By Rev. Sally Harris
United Church of Canada
April 27, 2003
Text: John 20:19-29
 

O Life-giving God,
Unlock our hearts
…that we may feel the presence of the Christ.

Unclench our hands
…that we may reach out to each other.

Open our mouths
…that we may drink in the delight of life.

Unclog our ears
…that we may hear your agony in our inhumanity.

Open our eyes
…that we may see the Christ in all of our life together. Amen

Lock down…
It is our first response to fear, change, the unknown

Lock down…
It is our first response to that which is other than ourselves.

Lock down…
Shut the door, lock the door, close the window, lock the window,

Seal the tomb with a great stone…
find the duct tape…
buy a mask…
Lock down…
isolating ourselves…
…fearing arrest, hide

Isolate others…
identify the dissenter by color, creed, sexual orientation, arrest, terrorize,

For fear of being terrorized…
…for fear of the difference
…for fear

Lock down…
Seal the tomb…
Lock the door…
Buy a gun…

The story of Thomas is the one we read every Sunday after Easter…
it is the world we now live in.

A remarkable speech for our embattled times was made by Susan Sontag, a long time activist and author for human rights. Her keynote speech was for the presentation of the Oscar Romero Award to the Israeli soldiers’ movement that states: “there’s a limit to what we are willing to do, whether as citizens or as soldiers.” It is an Israeli peace group that has taken on the task of supporting soldiers who refuse assignments of a repressive or aggressive nature. Sontag considers in sober and moving terms what it means to resist, to refuse your service to your own state, to oppose the mainstream opinions of your own society, and while it is directed at the situation in Israel today, it is no less applicable to the story of Thomas or this our celebration of being an affirming congregation. She begins by saying:

Let’s start with risk. The risk of being punished. The risk of being isolated. The risk of being injured or killed. The risk of being scorned. For all of us, it is hard to break ranks; to incur the disapproval, the censure, the violence of an offended majority with a different idea of loyalty. We shelter under banner-words like justice, peace, reconciliation that enroll us in new, if much smaller and relatively powerless communities of the like-minded. To fall out of step with one’s tribe; to step beyond one’s tribe into a world that is larger mentally but smaller numerically – if alienation or dissidence is not your habitual or gratifying posture, this is a complex, difficult process. It is hard to defy the wisdom of the tribe: the wisdom that values the lives of members of the tribe above all others. It will always be unpopular – it will always be deemed unpatriotic (and I add it will sometimes be deemed unchristian) – to say that the lives of the members of the other tribe are as valuable as one’s own.

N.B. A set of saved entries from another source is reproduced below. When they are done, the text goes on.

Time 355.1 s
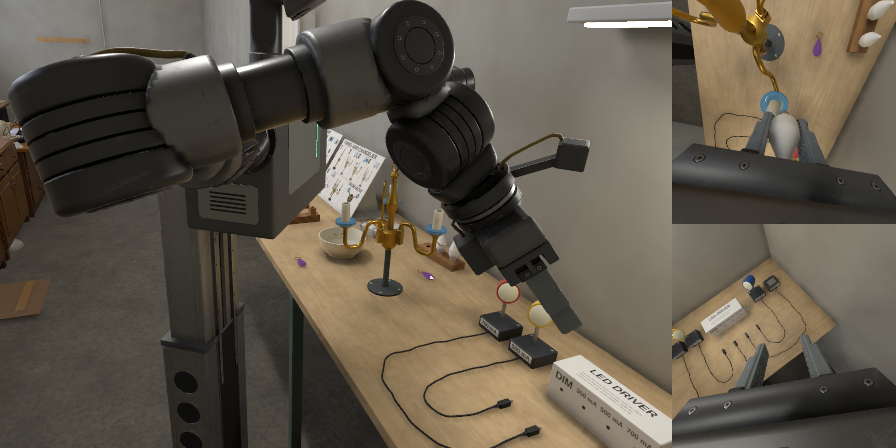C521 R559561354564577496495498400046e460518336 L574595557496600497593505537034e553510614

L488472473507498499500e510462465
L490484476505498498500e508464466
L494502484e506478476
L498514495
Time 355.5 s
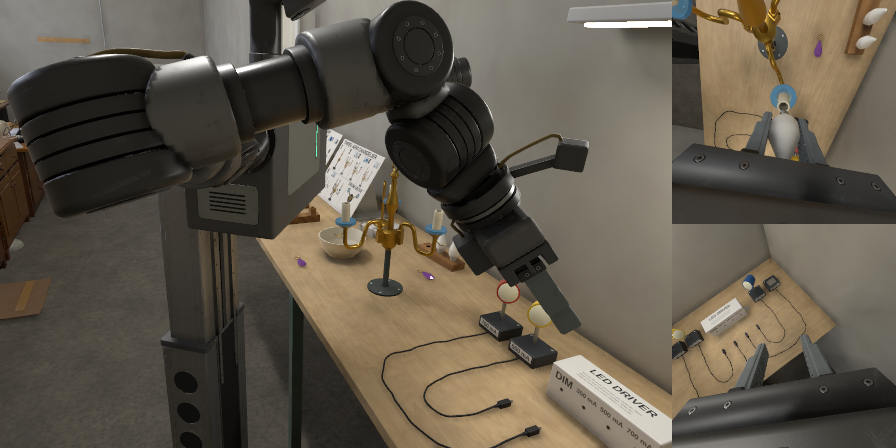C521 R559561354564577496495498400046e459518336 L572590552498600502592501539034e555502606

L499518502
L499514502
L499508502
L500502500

It is easier to give one’s allegiance to those we know, to those we see, to those with whom we are embedded, to those with whom we share – as we may – a community of fear. Let’s not underestimate the force of what we oppose. Let’s not underestimate the retaliation that may be visited on those who dare to dissent from the brutalities and repressions thought justified by the fears of the majority.

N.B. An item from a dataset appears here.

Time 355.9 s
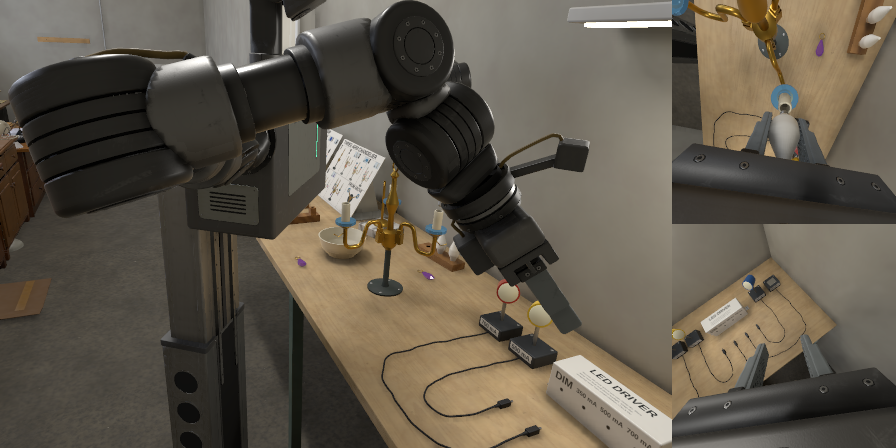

Fear binds people together. And fear disperses them. Courage inspires communities: the courage of an example – for courage is as contagious as fear.


 

When it was evening on that day, the first day of the week, and the doors were locked for fear…
Eight days later, the disciples were again in the house, and Thomas was with them. The doors were shut…

While Jesus was with them, his disciples showed fortitude and flexibility. They didn’t quite get it, but they were willing to try. When Jesus departed, however, fear took over. Except for a handful who ventured to the tomb, most disciples went into hiding. They locked the doors. When Jesus breached those doors, Thomas’ instinct was to lock another door.

That is the way it went. When the Spirit freed them on Pentecost, they found other doors to lock. The Jerusalem branch wanted to lock down The Way as a subset of Judaism. The Corinthians tried to lock out all but the charismatic. Paul wrestled with this locking-down tendency but had his own version of it.

In time, bishops locked down the New Testament, as if no further authoritative word could ever be spoken. Church councils locked down doctrine, as if everything worth knowing were already known. Women were locked out, and hierarchical orders of ministry were locked in place. Ways of loving and being together were also locked down – only a man and a woman could love and be committed to each other and raise a family.

The Christian movement has changed course countless times, thanks to power shifts and new knowledge. But the changes hardly ever entail abandoning locks altogether; they just substitute one locked door for another. Witness the rigidity of Protestant Reformers, as they threw off Rome’s shackles but immediately imposed their own. The power of fear is overwhelming. Fear of the manifest enemy, fear of the unknown, fear of movement, fear of change, fear of scarcity, fear of failure, fear of strangers, fear of success, fear of confrontation, fear of death. In our fears, we lock one door after another. [source: Tom Ehrich]

Six years ago Trinity unlocked the door of fear of the homosexual – fear of gays, lesbians, bisexuals, transgender people. It didn’t necessarily take away the fear or the need to keep reminding people of looking at love and life in diversity – in a rainbow of colors rather than in black and white. Becoming an affirming congregation didn’t take away the fear but it did take away the lock on the door that said we wouldn’t talk about it. In 1997 we were the 6th congregation across the nation to take that step in the United Church. Today there are now 22 and counting. An increase yes but in a church that has 3,677 congregations the number willing to undertake the kind of process Trinity did 6 years ago is very few.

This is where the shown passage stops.